Un autre homme semble jouer un rôle important dans l’organigramme de Convoy : Vasily Yashchikov. Bonnet vissé jusqu’aux yeux et longue barbe noire, il apparaît régulièrement sur les vidéos publiées par la milice sur Telegram. D’après iStories, ce combattant aguerri descendrait directement du garde du corps personnel du dernier empereur de Russie, Nicolas II. Est-il à l’origine du nom Convoy ? À l’époque, un convoi impérial composé de Cosaques accompagnait systématiquement le tsar dans ses déplacements.

PETITS EFFECTIFS, MAIS ARSENAL DE POINTE ?

Fidèle à son rôle, la «petite télégraphiste» du Kremlin Olga Kurlaeva a publié en février dernier un reportage sur cette nouvelle unité. «Je n’ai jamais vu une telle fortification : un immeuble entier sous terre», témoignait-elle en décrivant le QG de Convoy. La propagandiste indique également que le bataillon dispose d’équipements lourds, notamment des chars T-80 et T-90. Sur plusieurs vidéos publiées sur Telegram, on aperçoit également des combattants armés de fusils de précision Lobaev, mais aussi de lance-roquettes.

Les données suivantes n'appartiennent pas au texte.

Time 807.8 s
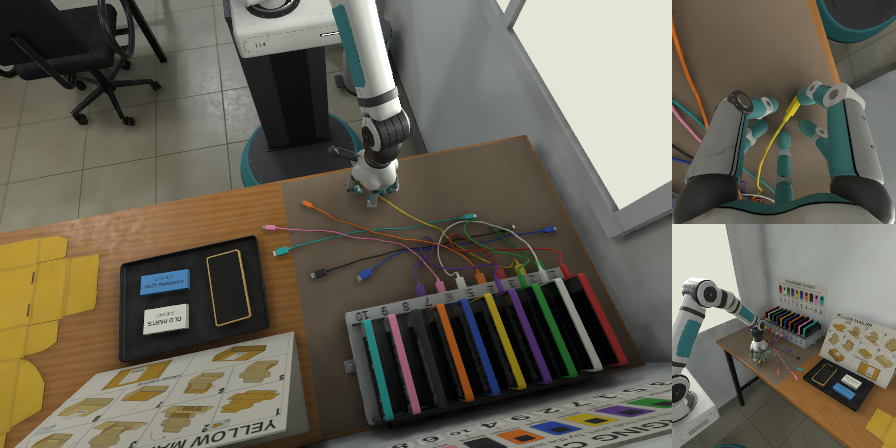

Pour l’heure, Convoy dispose de moins de 500 hommes, loin des 50.000 dont se targue Wagner. On ignore même s’ils ont déjà combattu en Ukraine. Dans un post Telegram daté du 11 janvier, le canal indique que l’unité «sera bientôt déployée sur le front». Surtout, «il y a énormément de SMP en Russie», malgré la loi qui interdit le mercenariat, souligne Peer de Jong, cofondateur de l’Institut Themiis et auteur d’Agir entre les lignes, un livre sur les sociétés militaires privées.

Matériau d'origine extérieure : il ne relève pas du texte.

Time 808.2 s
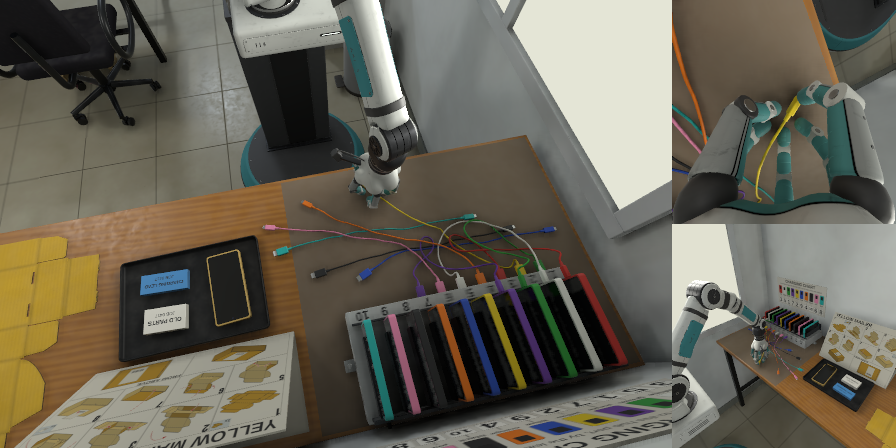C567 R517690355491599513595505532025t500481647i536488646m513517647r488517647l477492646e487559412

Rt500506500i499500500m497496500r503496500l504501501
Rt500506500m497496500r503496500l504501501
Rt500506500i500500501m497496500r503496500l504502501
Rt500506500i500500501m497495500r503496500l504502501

Cette nouvelle venue pèsera-t-elle dans le conflit actuel ? «La problématique de Sergueï Axionov, c’est la Crimée», tempère l’ancien colonel des troupes de marine. Avec Convoy, l’oligarque «veut créer un système qui le protégera» en cas d’attaque ukrainienne sur la Crimée, et qui protégera la péninsule. En résumé, Convoy va veiller aujourd’hui sur Axionov, avant de servir ses intérêts dans le futur. «L’expérience Wagner a donné des ailes à certains oligarques», confie Peer de Jong.

DES TERRES PROMISES EN CRIMEE OU EN ABKHAZIE

Sur ses critères de recrutement, Convoy semble brasser assez large. Pour intégrer l’unité, il faut être un homme de nationalité russe de moins de 60 ans, selon l’annonce traduite du russe par Le Figaro. Il convient aussi d’avoir «une spécialité militaire, n’importe laquelle» et «une expérience dans l’armée est la bienvenue». L’annonce promet en contrepartie «une préparation militaire sous l’égide de chefs expérimentés», «un statut de vétéran des opérations militaires» et les avantages qui en découlent, une «assurance vie et santé» et une «allocation financière mensuelle».

Selon un ancien membre de la milice interrogé par iStories, les combattants sont rémunérés à hauteur de 200.000 roubles mensuels, soit un peu plus de 2200 euros. En outre, Convoy propose un contrat d’une durée de trois à six mois, signé à la fois avec la milice et avec le ministère russe de la Défense. Pour tout combattant ayant servi pendant un an au sein de la SMP, il est même promis des terres en Crimée ou en Abkhazie, région qui a déclaré son indépendance de la Géorgie en 1992.

L’OCCIDENT COMME ENNEMI

Mais selon le canal Telegram de la société, «les membres de Convoy ne sont pas motivés par l’argent, mais par une composante idéologique». Leur cible est clairement identifiée : «Nous savons que notre ennemi n’est pas l’armée ukrainienne, mais l’Otan». Et plus largement, l’Occident dans sa globalité. «Regardez ce qui se passe aux portes de l’empire : profanation des sanctuaires, destruction des monuments, substitution de l’Histoire, propagande de la sodomie et du genre au niveau de l’État, idéalisation des criminels nazis…», énumère la chaîne.

Outre de la propagande pure pour ses capacités militaires, Convoy s’acharne à souligner toutes les «tares» des pays occidentaux qu’il faudrait combattre comme des «soldats du Christ» en mission pour une «Russie orthodoxe forte», usant et abusant du lexique religieux. Ils relaient ainsi une vidéo de drogués errant dans les rues aux États-Unis, les comparant à des «zombies».